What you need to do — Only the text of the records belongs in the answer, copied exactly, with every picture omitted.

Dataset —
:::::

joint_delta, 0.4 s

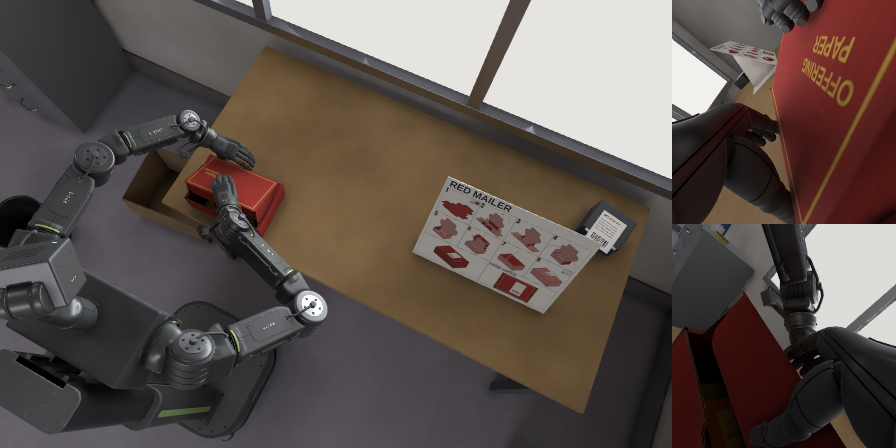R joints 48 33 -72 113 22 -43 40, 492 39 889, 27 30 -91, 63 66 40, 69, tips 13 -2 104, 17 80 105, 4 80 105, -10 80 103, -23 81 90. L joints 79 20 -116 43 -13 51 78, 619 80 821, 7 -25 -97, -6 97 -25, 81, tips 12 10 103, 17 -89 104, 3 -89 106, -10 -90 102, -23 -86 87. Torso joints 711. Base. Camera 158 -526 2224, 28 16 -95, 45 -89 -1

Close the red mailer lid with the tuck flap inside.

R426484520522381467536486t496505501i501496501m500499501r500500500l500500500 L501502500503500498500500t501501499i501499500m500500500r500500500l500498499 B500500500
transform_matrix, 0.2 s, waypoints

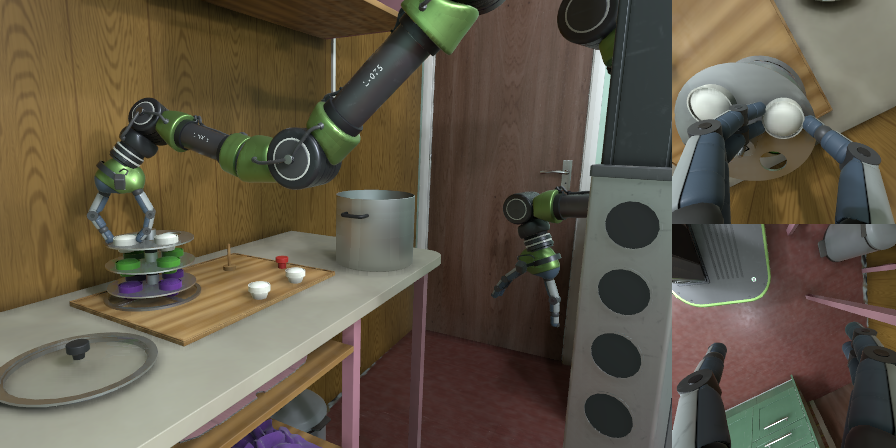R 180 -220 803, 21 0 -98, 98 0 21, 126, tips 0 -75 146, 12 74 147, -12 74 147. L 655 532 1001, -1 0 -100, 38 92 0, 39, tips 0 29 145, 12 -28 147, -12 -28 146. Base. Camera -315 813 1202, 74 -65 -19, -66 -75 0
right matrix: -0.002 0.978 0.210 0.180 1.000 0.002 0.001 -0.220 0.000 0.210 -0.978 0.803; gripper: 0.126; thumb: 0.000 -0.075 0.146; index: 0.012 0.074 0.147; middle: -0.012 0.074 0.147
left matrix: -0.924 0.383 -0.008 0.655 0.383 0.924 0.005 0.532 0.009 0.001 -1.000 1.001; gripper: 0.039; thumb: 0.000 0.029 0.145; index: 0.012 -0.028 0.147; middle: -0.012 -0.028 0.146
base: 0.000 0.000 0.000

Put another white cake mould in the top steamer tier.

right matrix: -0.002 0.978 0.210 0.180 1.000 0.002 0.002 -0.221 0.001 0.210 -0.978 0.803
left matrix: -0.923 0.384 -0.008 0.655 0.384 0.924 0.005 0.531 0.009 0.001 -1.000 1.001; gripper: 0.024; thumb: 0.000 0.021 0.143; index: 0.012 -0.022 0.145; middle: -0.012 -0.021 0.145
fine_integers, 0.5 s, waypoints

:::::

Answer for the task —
joint_delta, 0.4 s

R joints 48 33 -72 113 22 -43 40, 492 39 889, 27 30 -91, 63 66 40, 69, tips 13 -2 104, 17 80 105, 4 80 105, -10 80 103, -23 81 90. L joints 79 20 -116 43 -13 51 78, 619 80 821, 7 -25 -97, -6 97 -25, 81, tips 12 10 103, 17 -89 104, 3 -89 106, -10 -90 102, -23 -86 87. Torso joints 711. Base. Camera 158 -526 2224, 28 16 -95, 45 -89 -1

Close the red mailer lid with the tuck flap inside.

R426484520522381467536486t496505501i501496501m500499501r500500500l500500500 L501502500503500498500500t501501499i501499500m500500500r500500500l500498499 B500500500
transform_matrix, 0.2 s, waypoints

R 180 -220 803, 21 0 -98, 98 0 21, 126, tips 0 -75 146, 12 74 147, -12 74 147. L 655 532 1001, -1 0 -100, 38 92 0, 39, tips 0 29 145, 12 -28 147, -12 -28 146. Base. Camera -315 813 1202, 74 -65 -19, -66 -75 0
right matrix: -0.002 0.978 0.210 0.180 1.000 0.002 0.001 -0.220 0.000 0.210 -0.978 0.803; gripper: 0.126; thumb: 0.000 -0.075 0.146; index: 0.012 0.074 0.147; middle: -0.012 0.074 0.147
left matrix: -0.924 0.383 -0.008 0.655 0.383 0.924 0.005 0.532 0.009 0.001 -1.000 1.001; gripper: 0.039; thumb: 0.000 0.029 0.145; index: 0.012 -0.028 0.147; middle: -0.012 -0.028 0.146
base: 0.000 0.000 0.000

Put another white cake mould in the top steamer tier.

right matrix: -0.002 0.978 0.210 0.180 1.000 0.002 0.002 -0.221 0.001 0.210 -0.978 0.803
left matrix: -0.923 0.384 -0.008 0.655 0.384 0.924 0.005 0.531 0.009 0.001 -1.000 1.001; gripper: 0.024; thumb: 0.000 0.021 0.143; index: 0.012 -0.022 0.145; middle: -0.012 -0.021 0.145
fine_integers, 0.5 s, waypoints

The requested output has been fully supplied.